KPMG’s chief economist, Brendan Rynne, is one of the inflation optimists. He said that while pricing pressures affected a broader section of the economy, the CPI had actually eased to 1.8% from a 2.1% pace in the March quarter.

“When considered against the backdrop of falling global supply chain pressures, it is possible that we are starting to see the peak of inflation coming into view,” Rynne said.

It’s a big call and one that the treasurer, Jim Chalmers, isn’t ready to make. “Inflation will get worse before it gets better, but it will get better,” he said.

Predicting inflation is a mugs’ game. Ask the Reserve Bank of Australia governor, Philip Lowe, who was still preaching “patience” on lifting interest rates until 2024 when other central banks had already strapped on their hiking gear.

In mid-December Lowe was still confident the “situation here in Australia is quite different” from elsewhere. Electricity and gas prices had been falling and wage growth remained “relatively low”.

In that speech to accountants in Wagga Wagga, inflation did not get a mention until Lowe’s 13th chart. Today he would probably have teed off with a CPI comment, given the attention given to inflation and what it might mean for official interest rates.

As the International Monetary Fund highlighted in its latest global economic outlook, released overnight, the world is facing “an increasingly gloomy and uncertain outlook”.

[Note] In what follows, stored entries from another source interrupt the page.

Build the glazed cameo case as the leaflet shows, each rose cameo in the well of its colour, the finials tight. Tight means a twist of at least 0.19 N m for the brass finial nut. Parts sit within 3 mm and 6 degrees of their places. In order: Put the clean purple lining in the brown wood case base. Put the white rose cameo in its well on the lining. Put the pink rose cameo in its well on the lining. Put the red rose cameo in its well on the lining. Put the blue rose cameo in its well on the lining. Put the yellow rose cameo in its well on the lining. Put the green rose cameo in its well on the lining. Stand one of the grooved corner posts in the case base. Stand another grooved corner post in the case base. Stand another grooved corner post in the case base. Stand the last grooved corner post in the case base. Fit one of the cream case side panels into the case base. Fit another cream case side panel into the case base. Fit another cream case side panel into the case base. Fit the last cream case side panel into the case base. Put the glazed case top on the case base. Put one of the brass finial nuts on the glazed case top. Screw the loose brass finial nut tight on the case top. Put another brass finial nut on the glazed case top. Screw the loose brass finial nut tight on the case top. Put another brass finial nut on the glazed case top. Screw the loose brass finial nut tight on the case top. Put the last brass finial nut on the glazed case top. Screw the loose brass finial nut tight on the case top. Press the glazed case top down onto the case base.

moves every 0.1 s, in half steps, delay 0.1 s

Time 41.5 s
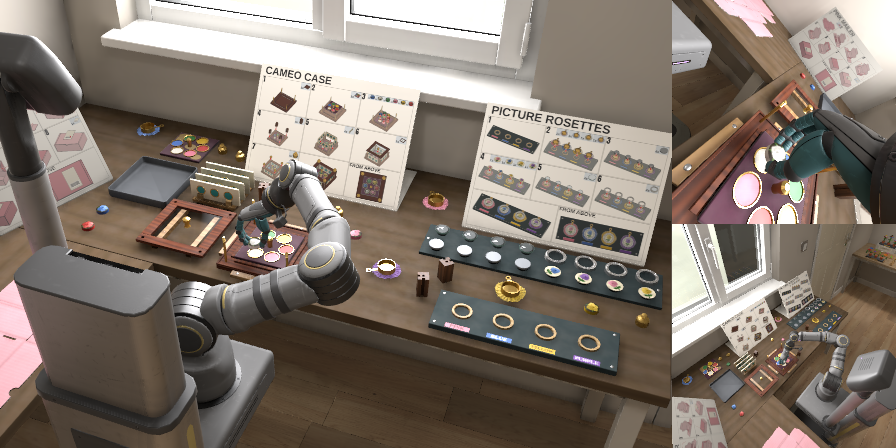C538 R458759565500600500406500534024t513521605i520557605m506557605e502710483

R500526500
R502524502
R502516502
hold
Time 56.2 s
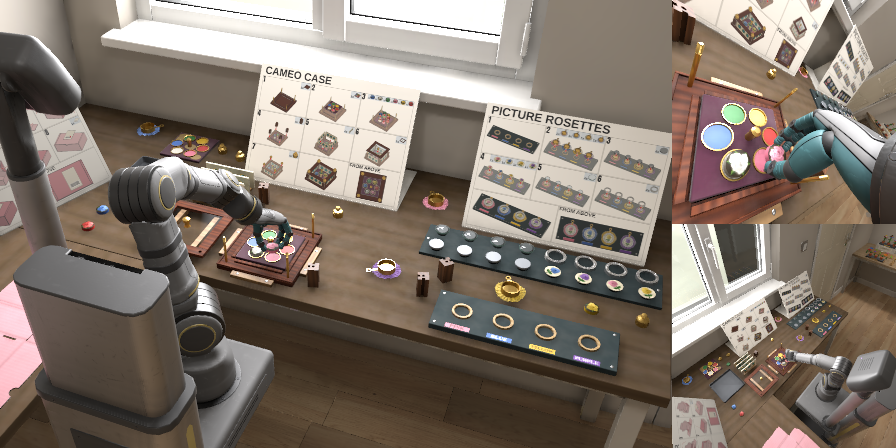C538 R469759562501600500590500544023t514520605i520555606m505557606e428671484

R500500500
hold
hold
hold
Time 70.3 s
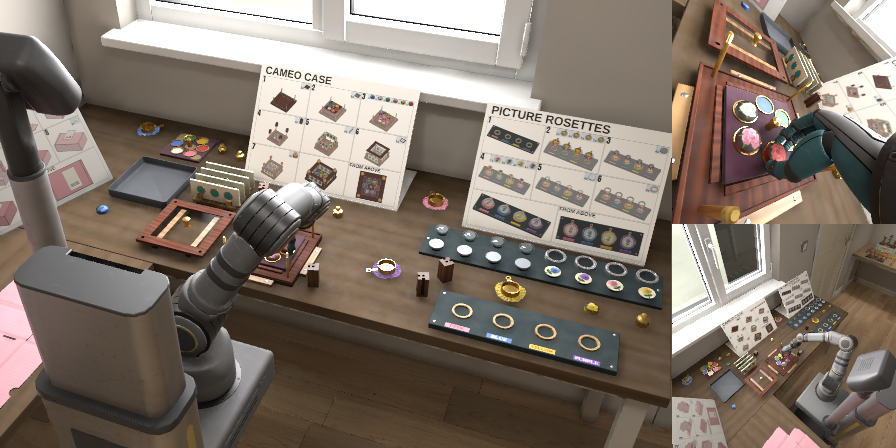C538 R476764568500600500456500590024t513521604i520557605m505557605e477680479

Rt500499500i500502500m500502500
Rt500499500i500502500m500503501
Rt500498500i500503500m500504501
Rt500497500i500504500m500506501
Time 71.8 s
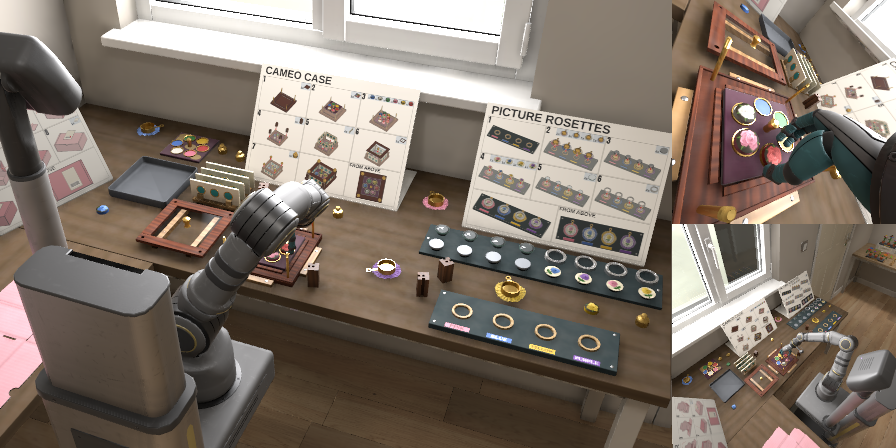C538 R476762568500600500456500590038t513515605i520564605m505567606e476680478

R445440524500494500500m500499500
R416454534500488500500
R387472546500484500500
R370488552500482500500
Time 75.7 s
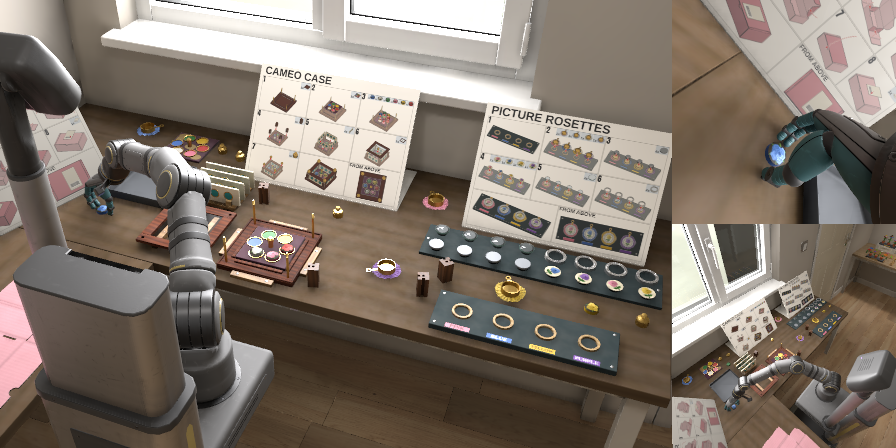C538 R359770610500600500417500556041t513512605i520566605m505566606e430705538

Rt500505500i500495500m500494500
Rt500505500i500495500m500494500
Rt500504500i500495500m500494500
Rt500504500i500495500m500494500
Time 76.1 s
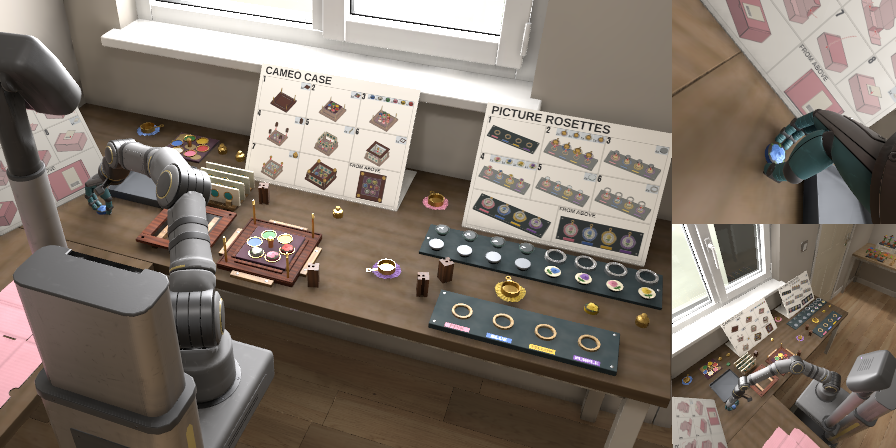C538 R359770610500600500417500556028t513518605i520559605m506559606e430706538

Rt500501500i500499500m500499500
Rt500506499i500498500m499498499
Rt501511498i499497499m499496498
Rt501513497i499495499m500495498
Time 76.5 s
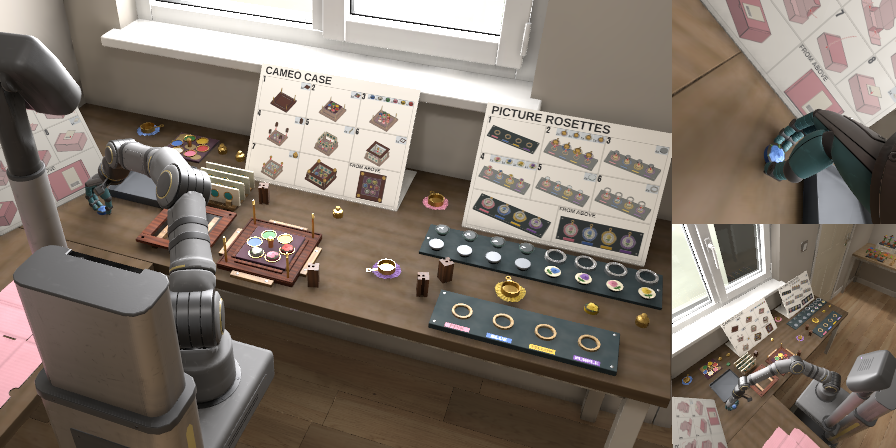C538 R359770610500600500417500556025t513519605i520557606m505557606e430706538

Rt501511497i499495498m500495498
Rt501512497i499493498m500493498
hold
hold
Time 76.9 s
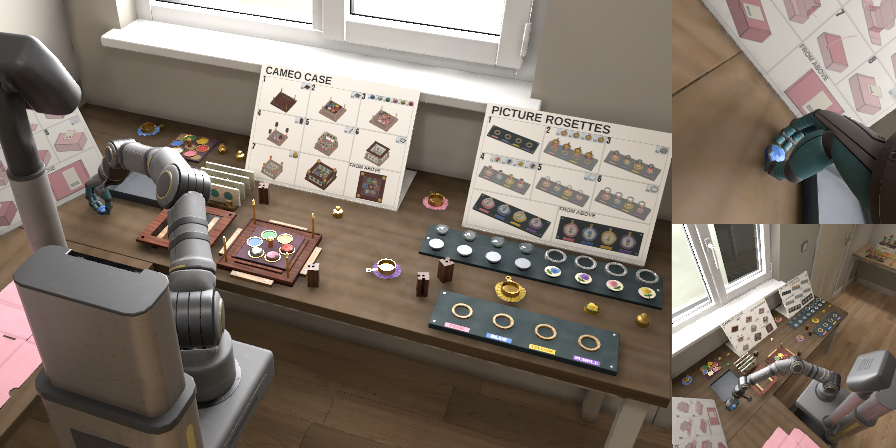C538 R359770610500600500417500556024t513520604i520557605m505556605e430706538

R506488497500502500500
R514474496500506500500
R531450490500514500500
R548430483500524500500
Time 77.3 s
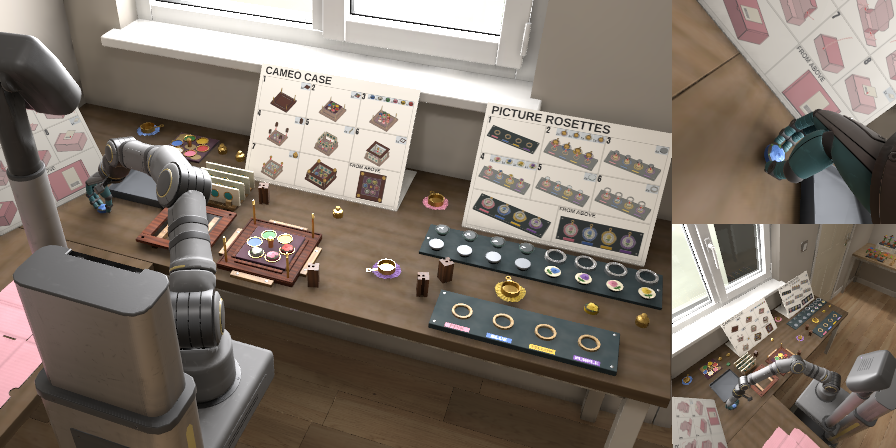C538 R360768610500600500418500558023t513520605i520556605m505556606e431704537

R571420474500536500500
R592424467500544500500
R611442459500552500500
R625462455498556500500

Russia’s invasion of Ukraine is one of the unpredictable factors troubling the IMF. How much Moscow limits gas exports to Europe or deliberately disrupts Ukraine’s grain exports could have profound impacts on fuel and food prices – and unless you are in the Kremlin, those variables are unknowable and already among the main drivers of the spike in global inflation.

Workers campaigning for higher pay will play a role in charting the course of inflation in many countries, the IMF said. Those demands are not unreasonable given wages have typically lagged price rises.

Tight labour markets – including in Australia, where the jobless rate is the lowest in 48 years at 3.5% – mean employees have more bargaining power than they have had for a generation.

The Australian Council of Trade Unions (ACTU) wasted no time on Wednesday reminding the Labor government that it is high time workers got a look in. In the last year, an employee on an average annual income of $69,000 will have experienced a $2,350 pay cut because their salary packet hasn’t kept up with prices, the peak union body said.

“The need to get wages moving again is urgent,” the ACTU president, Michele O’Neil, said. “Business as usual will not turn this around; it will not fix this.”

The quirky way Australia releases inflation data also masks some of the buildup in pricing pressure.

Unlike most comparable nations, Australia only releases quarterly statistics on prices, which the ABS is moving to change to monthly disclosures. Wages also land quarterly, with the June quarter wage price index not due out until 17 August.

Other reasons to wonder if prices rises are about to ease lie on the energy front.

The 22.1 cent fuel excise cut, which was unveiled as a pre-election cost-of-living measure by the Morrison government, expires on 28 September. Chalmers said there “hasn’t been a day” he hasn’t thought about ways to extend the $3bn measure, but has shown no sign of doing so.

Electricity and gas price spikes in recent months – mostly caused by failing coal-fired power plants triggering the use of super-expensive gas to generate power – will also stoke inflation.

The Commonwealth Banksaid: “Electricity and gas prices will rise over the 2022/23 financial year as wholesale prices have risen strongly and as regulators have announced lifts in the default market offer price.”

Electricity prices were flat in the June quarter, but the Australian Energy Market Operator will release a market report on Friday that will probably show a big rise in wholesale energy prices compared with the March quarter.

Dylan McConnell, a researcher at the University of Melbourne, says the June quarter volume-weighted price for power in the national electricity market serving eastern Australia was just above the $300/Mwh rate.

But that fare excluded a whole slew of payments during the recent energy shortages that will eventually land with consumers.

So, be wary in pencilling in a price plateau. We may have a way to climb just yet.